At the end of the day, the electorates brand such as an under-performing leader who needs a replacement. While that may be true to some extent, the leader was actually dancing to the music of a secret drum played by these ferocious godfathers.The greatest undoing of beneficiaries of godfatherism is when they become naïve and amateurish enough to confront their godfathers maybe simply because they are opportune to access the fortunes and powers of the office. Such “ingrates” would unknowingly have been treading on self-planted landmines. For instance, in the current imbroglio between the embattled Edo State Governor, Mr. Godwin Obaseki, it is common knowledge that he is a product of godfatherism. His political godfather is Comrade Adams Oshiomhole. In the process of time, the Governor fell off with his benefactor. He raged and did all he could do to rubbish his godfather. From a wise perspective, he would have treaded cautiously.  

Suspicion is rife here that he may have bad advisers who propped him on for a very futile battle.Fast-forward, he faced a Screening Committee of his political party for nomination into primary elections coming up on the 22nd of June, 2020, with the same certificates that ‘qualified’ him in 2016 gubernatorial elections in Edo State.

While his godfather who would give him the greatest political blow in his life was smiling at his amateurish foe, Obaseki in his childish innocence or ignorance rushed to the Screening Committee with his controversial certificates.
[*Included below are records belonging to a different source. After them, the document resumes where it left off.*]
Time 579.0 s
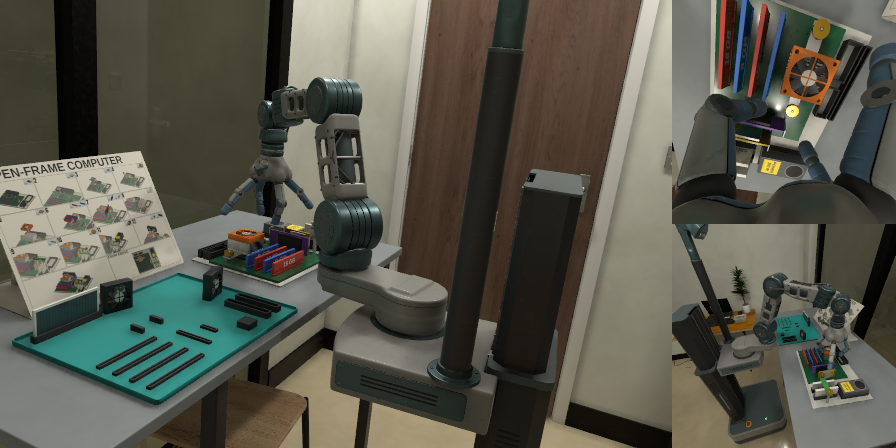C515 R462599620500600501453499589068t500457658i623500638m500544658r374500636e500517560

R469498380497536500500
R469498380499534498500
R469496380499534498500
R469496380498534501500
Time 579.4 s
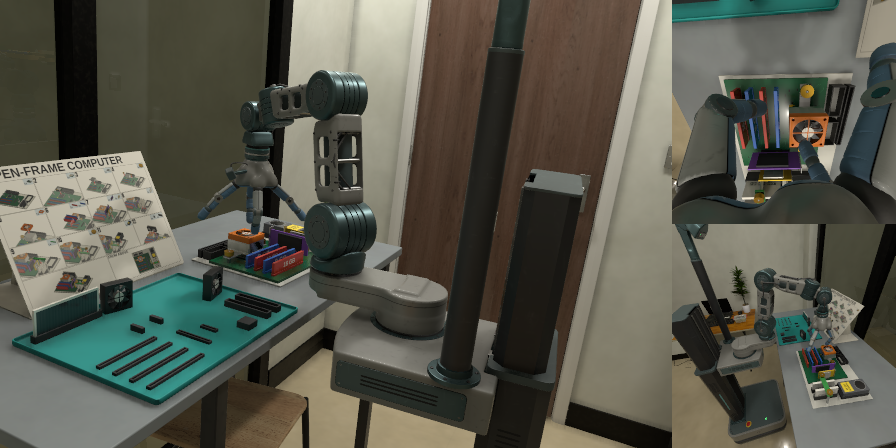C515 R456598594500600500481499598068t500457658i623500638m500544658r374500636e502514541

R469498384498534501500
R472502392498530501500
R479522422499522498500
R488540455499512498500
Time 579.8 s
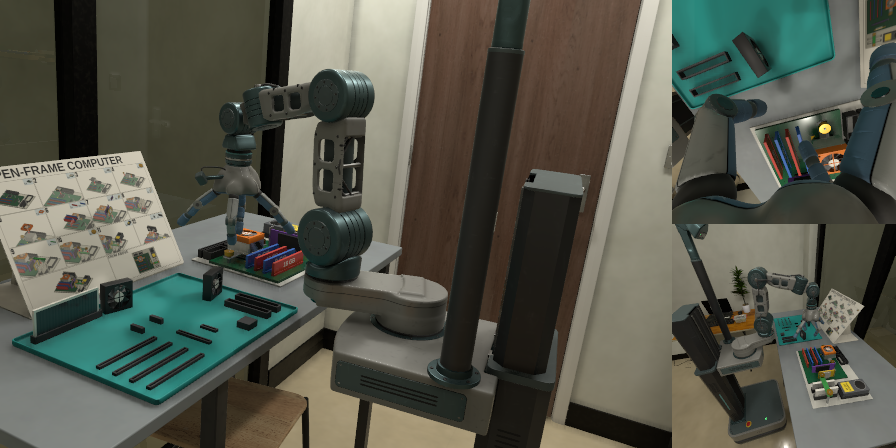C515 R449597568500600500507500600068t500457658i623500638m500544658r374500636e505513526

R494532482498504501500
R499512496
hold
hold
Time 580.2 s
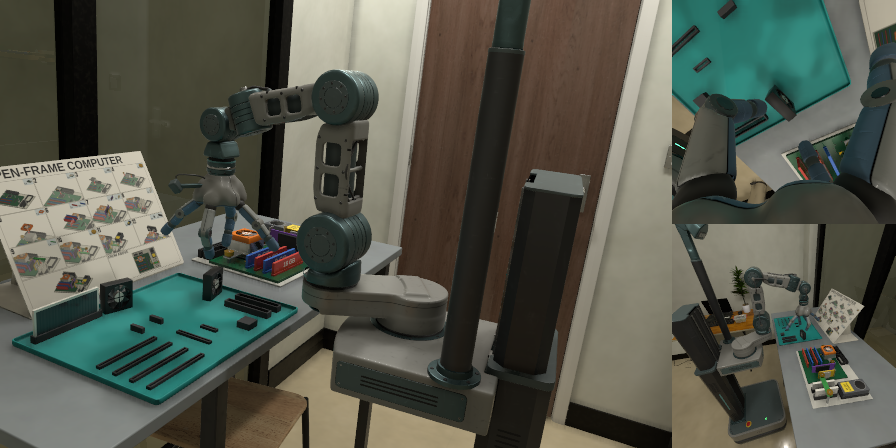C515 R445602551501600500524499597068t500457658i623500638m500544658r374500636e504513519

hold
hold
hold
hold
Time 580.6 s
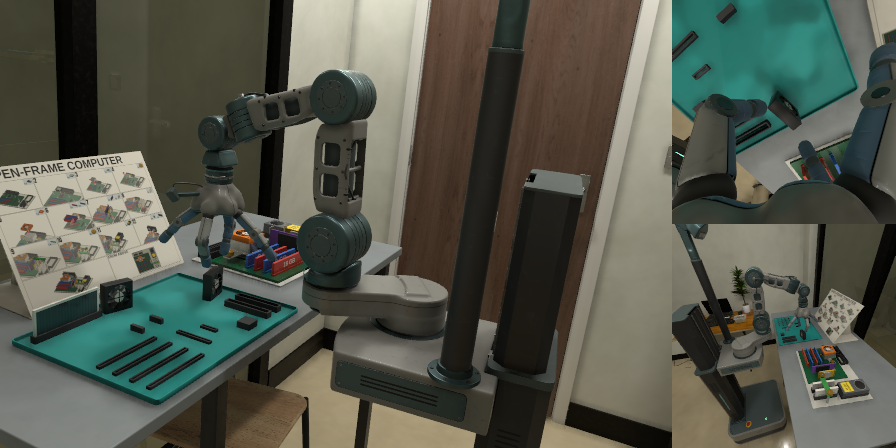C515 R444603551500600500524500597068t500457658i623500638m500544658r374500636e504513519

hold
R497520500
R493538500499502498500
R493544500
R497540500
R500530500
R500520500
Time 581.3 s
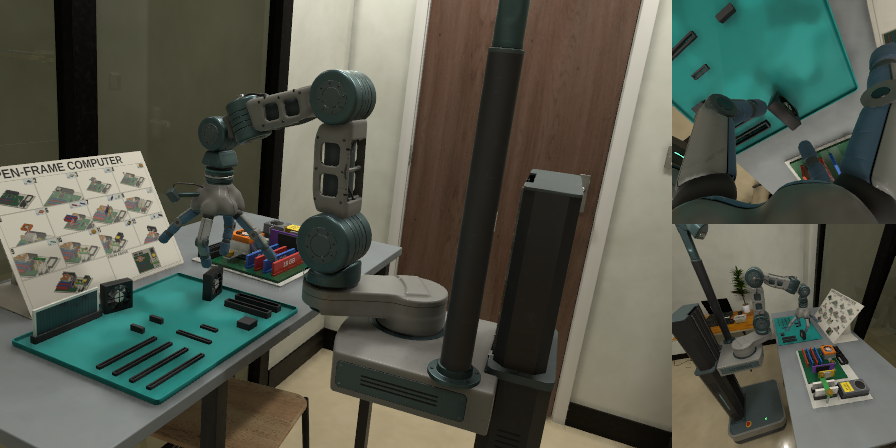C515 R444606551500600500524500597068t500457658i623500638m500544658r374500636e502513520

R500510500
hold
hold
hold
He was woefully disqualified. Obaseki laid landmines for himself. He was blown off irredeemably with his wings of self-delusion. His predicaments could have been salvaged if he had not fallen off with, not only his godfather, but other critical stakeholders of his political party, the All Progressives Congress, the APC.Ordinarily, there could have been two options fashioned out for Obaseki, by his political party if all was well with him and his godfather from time immemorial. These were: first, the All Progressives Congress, his political party could have asked him to keep his controversial certificates and presented only his Ordinary Level Certificate which would constitutionally qualify him as a gubernatorial candidate, scaling the primaries effortlessly. This they knew quite well, but Obaseki had to pay for his atrocities. He fought the gods and the godfather.
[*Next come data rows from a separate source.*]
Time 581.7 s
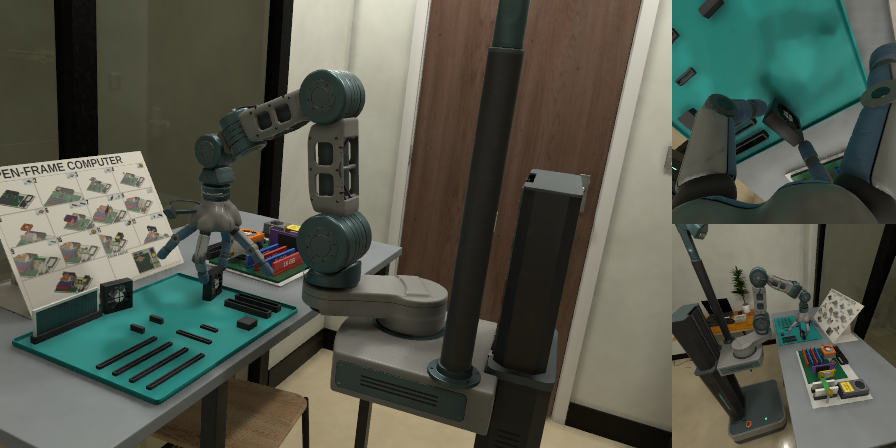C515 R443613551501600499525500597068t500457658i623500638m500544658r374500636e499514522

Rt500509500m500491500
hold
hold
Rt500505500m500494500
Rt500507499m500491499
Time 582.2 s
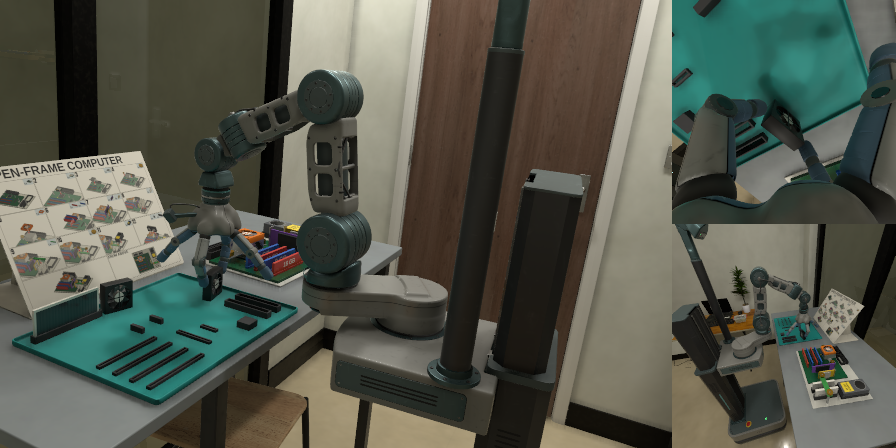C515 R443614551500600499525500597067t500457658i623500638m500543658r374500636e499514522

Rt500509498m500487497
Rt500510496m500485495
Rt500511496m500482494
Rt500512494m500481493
On the other hand, if the APC as party would want to avoid the embarrassment they were treated to in the Bayelsa State elections where the Supreme Court nullified the results of the party’s candidate twenty-four hours to the inauguration, Obaseki would have been made to reach a gentleman deal with his party –  to step down for a more qualified candidate,  and then rewarded with a juicy political appointment afterward, either at the State or national level. But that cannot be in the present circumstance! He fought with the gods. He must pay for it.The challenges of godfatherism in Nigerian politics are enormous. It cages the beneficiary, brings underdevelopment to the affected constituency and to the country at large. It encourages corruption and ineptitude in governance.

While godfatherism cannot easily be expunged from Nigerian politics, it behooves the beneficiary to be highly diplomatic; an astute player of politics, and a “balancer” between his benefactor, the government, and the electorates. It takes a man who is humble or seen to be humble by his “employer”, to avoid playing into the hands of these taskmasters. Whoever benefits from godfatherism should learn to touch the two ends of the pendulum; if not simultaneously, then at least very close to it.